3. sur les mesures accessoires
Aucune considération d’équité ne commande de faire application des dispositions de l’article 700 du code de procédure civile.
Enfin, les dépens de la procédure d’appel seront supportés par la société Franfinance.
PAR CES MOTIFS
La cour statuant publiquement, par arrêt réputé contradictoire,
Confirme le jugement déféré sur les nullités des contrats de vente et de crédit, sur le rejet des demandes de M. [G] [Z] et Mme [M] [R] en dommages-intérêts pour préjudice économique et préjudice moral ainsi que sur les dépens,
L’infirme pour le surplus,
Statuant à nouveau,
Met à la charge de la SELARL Athena en qualité de liquidateur judiciaire de la SAS Confort Solution Energie l’enlèvement du matériel objet de la vente et la remise en état des lieux,
Dit n’y avoir lieu à condamnation de M. [G] [Z] et Mme [M] [R] à effectuer toutes démarches administratives utiles avant la dépose de la centrale photovoltaïque,
Dit n’y avoir lieu à condamnation de la SAS Confort Solution Energie mise en liquidation judiciaire à restituer à M. [G] [Z] et Mme [M] [R] le prix de vente de 27.781€,
Déboute la société Franfinance de sa demande en restitution du capital emprunté,
Condamne la société Franfinance à payer à M. [G] [Z] et Mme [M] [R] le montant des mensualités du prêt par eux acquittées,
Y ajoutant,
Dit n’y avoir lieu à application de l’article 700 du code de procédure civile,
Condamne la société Franfinance à supporter les dépens de la procédure d’appel.

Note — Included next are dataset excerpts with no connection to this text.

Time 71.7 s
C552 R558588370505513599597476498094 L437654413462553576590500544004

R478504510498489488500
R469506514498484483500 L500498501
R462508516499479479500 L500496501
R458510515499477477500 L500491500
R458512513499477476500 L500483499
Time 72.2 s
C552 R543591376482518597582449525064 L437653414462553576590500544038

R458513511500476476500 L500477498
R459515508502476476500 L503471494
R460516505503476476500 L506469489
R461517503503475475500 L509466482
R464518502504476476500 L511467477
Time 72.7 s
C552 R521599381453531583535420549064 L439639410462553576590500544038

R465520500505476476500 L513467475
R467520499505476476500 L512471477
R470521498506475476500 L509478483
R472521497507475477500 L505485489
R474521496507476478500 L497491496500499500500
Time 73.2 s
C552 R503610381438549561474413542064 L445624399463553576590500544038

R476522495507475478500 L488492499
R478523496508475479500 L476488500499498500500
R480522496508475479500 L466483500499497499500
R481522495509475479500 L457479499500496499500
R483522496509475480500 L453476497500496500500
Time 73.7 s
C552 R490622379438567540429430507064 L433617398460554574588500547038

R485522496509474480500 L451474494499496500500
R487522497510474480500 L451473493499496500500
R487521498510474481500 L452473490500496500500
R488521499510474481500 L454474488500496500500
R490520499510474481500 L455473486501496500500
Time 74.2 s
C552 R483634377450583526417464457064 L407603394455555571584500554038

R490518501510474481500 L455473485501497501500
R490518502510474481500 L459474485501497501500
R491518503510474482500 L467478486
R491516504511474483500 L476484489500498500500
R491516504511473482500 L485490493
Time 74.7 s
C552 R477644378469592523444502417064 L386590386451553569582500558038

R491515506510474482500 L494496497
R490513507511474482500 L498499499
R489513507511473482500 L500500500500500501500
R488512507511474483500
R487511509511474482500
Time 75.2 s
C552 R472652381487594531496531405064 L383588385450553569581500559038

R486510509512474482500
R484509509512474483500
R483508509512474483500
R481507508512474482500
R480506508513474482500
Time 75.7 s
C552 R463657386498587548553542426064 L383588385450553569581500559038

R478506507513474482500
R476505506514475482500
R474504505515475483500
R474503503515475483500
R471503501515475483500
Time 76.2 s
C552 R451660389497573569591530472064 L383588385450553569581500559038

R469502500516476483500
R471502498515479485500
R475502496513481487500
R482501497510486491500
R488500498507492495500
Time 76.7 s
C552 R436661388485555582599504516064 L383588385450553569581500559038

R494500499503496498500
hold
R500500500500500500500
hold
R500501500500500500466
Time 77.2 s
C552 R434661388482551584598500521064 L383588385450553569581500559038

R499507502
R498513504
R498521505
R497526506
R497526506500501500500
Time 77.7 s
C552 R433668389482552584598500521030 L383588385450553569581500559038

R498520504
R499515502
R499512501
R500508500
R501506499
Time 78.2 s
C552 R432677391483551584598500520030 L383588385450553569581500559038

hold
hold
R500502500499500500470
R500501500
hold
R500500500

Prononcé par mise à disposition de l’arrêt au greffe de la cour, les parties en ayant été préalablement avisées dans les conditions prévues au deuxième alinéa de l’article 450 du code de la procédure civile,
Signé par madame Clerc, président, et par madame Burel, greffier auquel la minute de la décision a été remise par le magistrat signataire.